The report found that Kilkenny and Dublin had the highest rates of business failures last year at 25 and 24 per 10,000 companies respectively, while Cork had an average of 12.

The arts and entertainment sector was the worst hit with 85 insolvencies per 10,000 companies. It was followed by travel and transport (47), and then health (36).

The report said retail (8), hospitality (16) and construction (15) had a much lower than expected level of insolvencies, and suggested this may be indicative of State supports targeting those job-intensive service sectors.

At the other end of the spectrum, the lowest rates of insolvencies were in the information and communications, professional, scientific and technical sectors.
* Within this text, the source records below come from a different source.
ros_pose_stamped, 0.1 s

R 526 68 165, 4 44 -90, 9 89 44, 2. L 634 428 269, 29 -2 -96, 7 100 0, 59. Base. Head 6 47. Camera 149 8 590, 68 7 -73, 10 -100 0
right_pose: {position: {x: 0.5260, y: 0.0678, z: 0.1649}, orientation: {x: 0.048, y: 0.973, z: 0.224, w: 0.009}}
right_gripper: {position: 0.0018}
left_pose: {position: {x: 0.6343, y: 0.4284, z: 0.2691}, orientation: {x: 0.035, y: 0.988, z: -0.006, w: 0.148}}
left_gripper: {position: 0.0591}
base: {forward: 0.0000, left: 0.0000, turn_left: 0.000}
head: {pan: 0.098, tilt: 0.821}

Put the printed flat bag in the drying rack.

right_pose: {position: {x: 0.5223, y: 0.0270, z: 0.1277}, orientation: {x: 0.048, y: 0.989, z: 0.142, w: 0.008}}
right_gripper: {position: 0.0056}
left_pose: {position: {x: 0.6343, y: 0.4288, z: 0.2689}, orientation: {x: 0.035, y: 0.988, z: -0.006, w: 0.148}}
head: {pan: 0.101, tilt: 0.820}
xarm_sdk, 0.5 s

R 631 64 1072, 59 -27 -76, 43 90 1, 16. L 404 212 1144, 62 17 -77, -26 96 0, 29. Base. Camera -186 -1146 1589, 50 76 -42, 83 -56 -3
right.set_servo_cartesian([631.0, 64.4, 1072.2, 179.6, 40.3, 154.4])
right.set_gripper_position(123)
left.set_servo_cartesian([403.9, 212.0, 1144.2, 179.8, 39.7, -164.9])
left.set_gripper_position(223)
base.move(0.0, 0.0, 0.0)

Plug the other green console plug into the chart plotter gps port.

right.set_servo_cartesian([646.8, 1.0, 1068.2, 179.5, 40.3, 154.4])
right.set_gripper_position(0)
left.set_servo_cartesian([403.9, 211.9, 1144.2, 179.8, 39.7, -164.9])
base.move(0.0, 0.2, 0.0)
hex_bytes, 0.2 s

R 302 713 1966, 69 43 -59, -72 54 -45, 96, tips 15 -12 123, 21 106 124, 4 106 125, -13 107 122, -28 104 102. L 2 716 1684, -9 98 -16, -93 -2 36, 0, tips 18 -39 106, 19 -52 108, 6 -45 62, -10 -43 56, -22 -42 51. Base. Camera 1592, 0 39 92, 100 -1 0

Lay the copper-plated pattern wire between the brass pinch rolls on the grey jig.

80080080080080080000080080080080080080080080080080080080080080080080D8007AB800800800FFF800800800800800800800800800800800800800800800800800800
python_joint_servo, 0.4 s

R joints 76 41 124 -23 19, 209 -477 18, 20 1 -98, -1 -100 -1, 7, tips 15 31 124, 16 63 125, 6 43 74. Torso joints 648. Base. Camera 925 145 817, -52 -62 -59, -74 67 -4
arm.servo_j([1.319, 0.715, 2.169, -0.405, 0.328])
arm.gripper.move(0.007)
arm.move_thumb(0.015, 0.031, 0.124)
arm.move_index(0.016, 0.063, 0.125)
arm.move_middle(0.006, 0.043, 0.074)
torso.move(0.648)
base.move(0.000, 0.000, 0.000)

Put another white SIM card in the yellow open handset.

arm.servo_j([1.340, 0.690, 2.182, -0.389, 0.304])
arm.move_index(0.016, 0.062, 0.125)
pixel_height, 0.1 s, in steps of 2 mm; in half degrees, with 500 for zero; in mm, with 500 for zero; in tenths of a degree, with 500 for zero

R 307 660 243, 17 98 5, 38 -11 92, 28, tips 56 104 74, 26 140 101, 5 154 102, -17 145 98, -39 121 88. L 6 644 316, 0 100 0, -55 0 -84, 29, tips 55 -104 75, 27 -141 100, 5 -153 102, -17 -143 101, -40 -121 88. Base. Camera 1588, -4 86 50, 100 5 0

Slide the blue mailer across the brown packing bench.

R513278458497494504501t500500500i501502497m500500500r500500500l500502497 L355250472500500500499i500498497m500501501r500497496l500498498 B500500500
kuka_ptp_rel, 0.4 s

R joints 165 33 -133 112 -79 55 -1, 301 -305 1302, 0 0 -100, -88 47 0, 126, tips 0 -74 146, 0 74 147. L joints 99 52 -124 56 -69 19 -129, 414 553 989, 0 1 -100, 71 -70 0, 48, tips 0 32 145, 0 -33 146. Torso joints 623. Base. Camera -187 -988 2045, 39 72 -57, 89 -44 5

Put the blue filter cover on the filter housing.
The report said this was partly due to the ability of those workers to easily transition to working from home.

Comparison

Overall, Ireland’s liquidation rate was 11 per 10,000 companies compared with 26 in the UK. Over the past 17 years, the UK had historically tended to be 35 per cent higher than Ireland in terms of this metric, the report said.

The rate in Northern Ireland was 14, which was significantly lower than Scotland (32) and England/Wales (32).

The report warned there was currently a debt overhang of at least €10 billion made up of warehoused Revenue debt, loans in forbearance, supplier debt, landlords, rates and general utilities.

“This is likely to mean that further support will be required for certain sectors,” said Mr Tyrrell. “Many of the 4,500 companies identified earlier will recover while the economy fully reopens but some will need to proactively repair their balance sheets.

“Many of these companies will need to restructure their debts and will likely look to formal processes such as the Government’s recently launched SME restructuring process and traditional processes such as examinership. We expect to see a step-up in restructuring throughout the course of 2022.”